Context: There is a central belief that depression is associated with hyperactivity of the hypothalamic-pituitary-adrenal axis, resulting in higher cortisol levels. However, results are inconsistent.
Objective: To examine whether there is an association between depression and various cortisol indicators in a large cohort study.
Design, setting, and participants: Data are from 1588 participants of the Netherlands Study of Depression and Anxiety who were recruited from the community, general practice care, and specialized mental health care. Three groups were compared: 308 control subjects without psychiatric disorders, 579 persons with remitted (no current) major depressive disorder (MDD), and 701 persons with a current MDD diagnosis, as assessed using the DSM-IV Composite International Diagnostic Interview.
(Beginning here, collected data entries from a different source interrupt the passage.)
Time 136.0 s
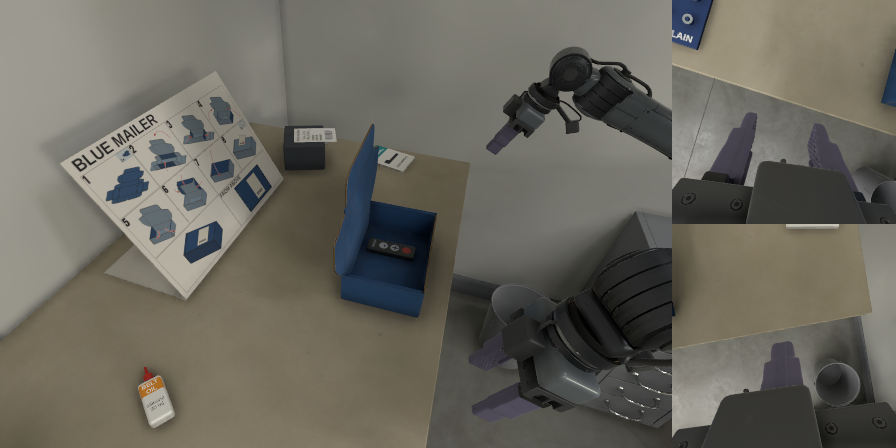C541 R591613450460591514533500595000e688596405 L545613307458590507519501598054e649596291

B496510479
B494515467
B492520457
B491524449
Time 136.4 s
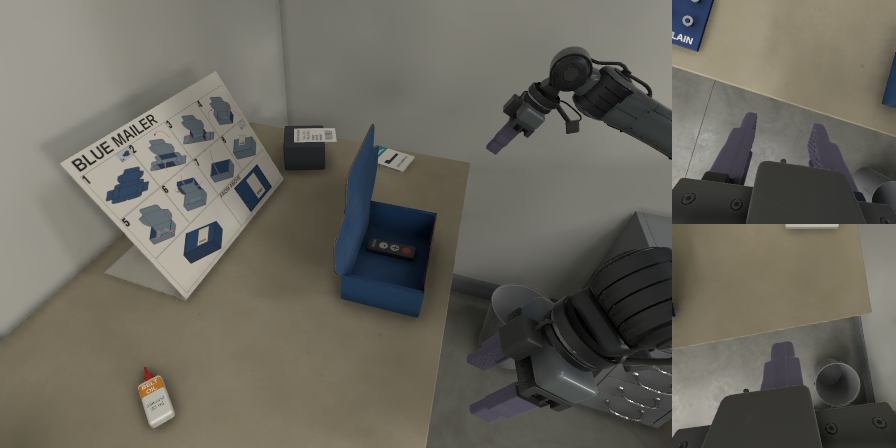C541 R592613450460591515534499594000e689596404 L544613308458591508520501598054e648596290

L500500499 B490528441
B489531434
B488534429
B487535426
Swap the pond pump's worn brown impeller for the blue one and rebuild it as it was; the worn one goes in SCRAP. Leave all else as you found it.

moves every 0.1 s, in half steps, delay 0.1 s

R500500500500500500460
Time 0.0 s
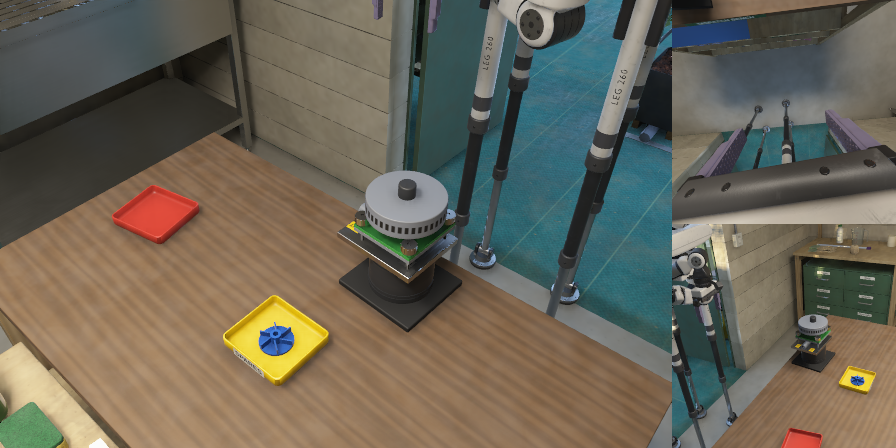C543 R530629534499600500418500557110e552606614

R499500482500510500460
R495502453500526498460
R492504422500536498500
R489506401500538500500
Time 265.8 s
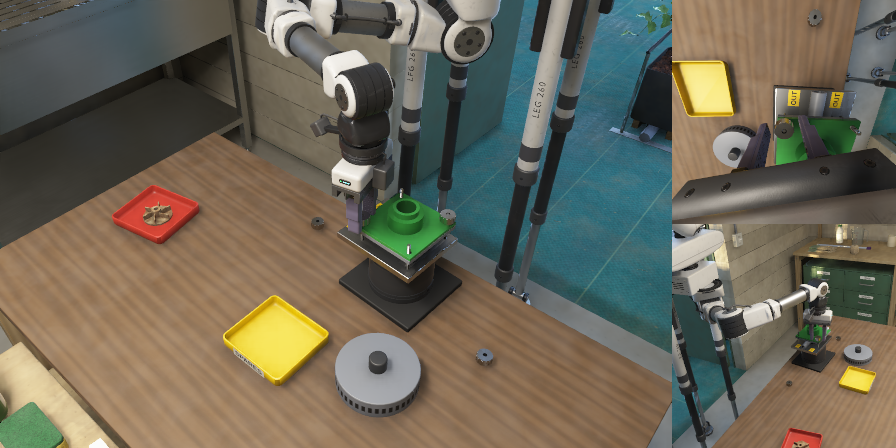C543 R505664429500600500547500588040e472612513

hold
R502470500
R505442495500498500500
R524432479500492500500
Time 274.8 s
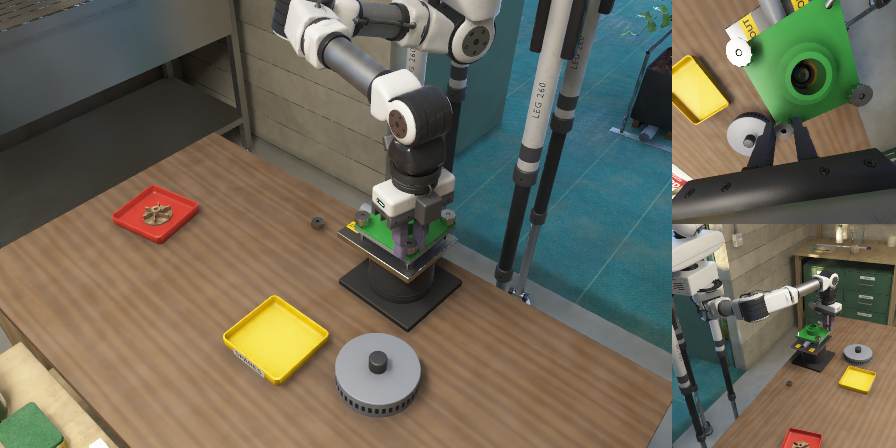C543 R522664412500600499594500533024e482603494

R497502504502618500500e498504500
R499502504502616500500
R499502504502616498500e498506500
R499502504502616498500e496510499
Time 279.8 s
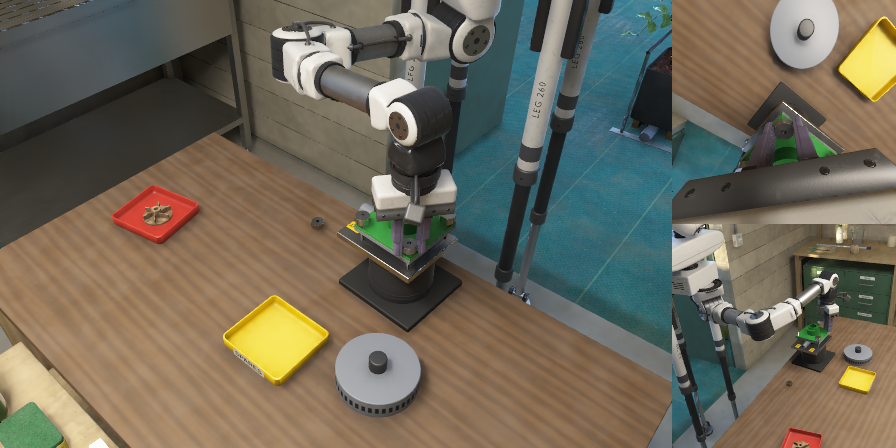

Main outcome measures: Cortisol levels were measured in 7 saliva samples to determine the 1-hour cortisol awakening response, evening cortisol levels, and cortisol suppression after a 0.5-mg dexamethasone suppression test.
Results: Both the remitted and current MDD groups showed a significantly higher cortisol awakening response compared with control subjects (effect size [Cohen d] range, 0.15-0.25). Evening cortisol levels were higher among the current MDD group at 10 pm but not at 11 pm. The postdexamethasone cortisol level did not differ between the MDD groups. Most depression characteristics (severity, chronicity, symptom profile, prior childhood trauma) were not associated with hypothalamic-pituitary-adrenal axis activity except for comorbid anxiety, which tended to be associated with a higher cortisol awakening response. The use of psychoactive medication was generally associated with lower cortisol levels and less cortisol suppression after dexamethasone ingestion.
Conclusions: This large cohort study shows significant, although modest, associations between MDD and specific hypothalamic-pituitary-adrenal axis indicators. Because a higher cortisol awakening response was observed among both subjects with current MDD and subjects with remitted MDD, this may be indicative of an increased biological vulnerability for depression.